Zimbabwe is on the verge of “installing” a dynasty. It is both a worrisome and frightening development because it is a dynasty born out of nepotism and a desperate need to hide the excesses of a family that has ruined a once prosperous nation.

Robert Mugabe is now tired, ailing and weak and is no longer in a position to put in a full day’s work.

His family, having amassed great wealth, is all too aware that things will drastically change against them should the old man drop dead.

Mugabe himself has clung to power not because he actually wanted to but because he is using the presidency as a shield against prosecution. He has killed too many people and stolen too much from the nation that if he ever steps down, he will leave State House for the grave or for prison on his way to the grave.

No one can rule Zimbabwe with Mugabe alive either in or outside Zimbabwe.

With his nephews in business and cabinet, his wife doing pretty much as she pleases with people and the country, Mugabe is preening his ambitious wife, Grace, to take over the presidency ÔÇô something that will allow him to step aside and rest while enjoying the protection and lifestyle he has been used to for the last 35 years.

Grace, while a novice with no political power base of her own, has the advantage of sleeping in the same bed with Mugabe: she knows everything about him, security, health, weaknesses, strengths (if any) and can push people around in her husband’s name.

She has amassed wealth, seized farms and other properties and has shown a disdain for the so-called ordinary Zimbabweans.

Her life-style is at odds with everything going on among the people in the country. Grace is vindictive, revengeful, and greedy; she is in a hurry to fortify protection for her ill-gotten properties.

As Mugabe watched, she burst on the political stage drooling with hate and threats. She managed to split the ruling party in two, resulting in the firing of a vice president and more than half the cabinet, not to mention the larger part of national party officials.

Only those who literally worshipped her survived and from these survivors emerged the two vice presidents of whom she said they take notes while she is talking to them.

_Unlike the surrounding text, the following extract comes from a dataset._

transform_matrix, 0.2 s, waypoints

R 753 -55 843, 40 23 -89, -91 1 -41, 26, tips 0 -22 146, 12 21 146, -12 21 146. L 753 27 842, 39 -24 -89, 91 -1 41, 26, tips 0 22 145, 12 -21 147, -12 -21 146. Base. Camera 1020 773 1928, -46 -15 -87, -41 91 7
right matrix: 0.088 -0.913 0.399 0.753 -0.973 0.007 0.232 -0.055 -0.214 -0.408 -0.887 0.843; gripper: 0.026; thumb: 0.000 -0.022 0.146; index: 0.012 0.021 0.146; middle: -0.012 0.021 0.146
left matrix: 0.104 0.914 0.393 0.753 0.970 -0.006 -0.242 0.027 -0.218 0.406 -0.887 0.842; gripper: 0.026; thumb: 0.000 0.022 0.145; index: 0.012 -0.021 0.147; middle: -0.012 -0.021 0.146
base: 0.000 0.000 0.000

Only two weeks ago she threatened the vice presidents and cabinet ministers, reminding them that they are not elected officials but hand-picked functionaries. She made them aware that she has the power to send them packing.

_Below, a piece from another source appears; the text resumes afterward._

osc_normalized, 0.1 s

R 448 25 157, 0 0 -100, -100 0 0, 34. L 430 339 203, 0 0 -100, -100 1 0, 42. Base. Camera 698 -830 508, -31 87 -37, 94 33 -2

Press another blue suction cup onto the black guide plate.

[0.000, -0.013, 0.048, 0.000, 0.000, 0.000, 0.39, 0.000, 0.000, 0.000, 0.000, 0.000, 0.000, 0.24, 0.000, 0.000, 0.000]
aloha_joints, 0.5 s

She addresses rallies around the country where she goes by helicopter with a full retinue of security and motorcade once only mounted for Mugabe alone.

One of the vice presidents, Phelekezela “Bully Of Gaborone” Mphoko, has been singled out to drive to each and every rally she addresses just to introduce her before she makes her speech although Mphoko is senior to her in the party. (Mphoko is remembered as the Zimbabwe ambassador who roughed up a reporter when he was stationed in Botswana).

Now, she has, once again, split the half of the party she had “kept” for her husband, effectively indicating that she too is in the running “to succeed” Mugabe, a development that leaves the other expectant vice president, Emerson Mnangagwa, dazed.

Now, there is talk among her people to actuallyinstitute a constitutional amendment to re-introduce a clause requiring a woman in theparty’s presidium, which is made up of three people: Mugabe and his two vice presidents.

The degradation of the nation by Grace Mugabe is painful to watch as people, from cabinet ministers to vendors, are humiliated and threatened daily.

To see a cabinet minister kneeling before Grace Mugabe is the ultimate embarrassment a man could ever be subjected to.

It is worse than embarrassing to look at Grace Mugabe and think of her as the mother of the nation, especially when I think of the hundreds and hundreds of children she made homeless earlier this year after forcibly acquiring a farm to make way for her wildlife sanctuary.

It remains to be seen if some elements within Mugabe’s party will resist the schemes by the materialistic First Lady, nicknamed “Gucci Grace” for her penchant for expensive lifestyle.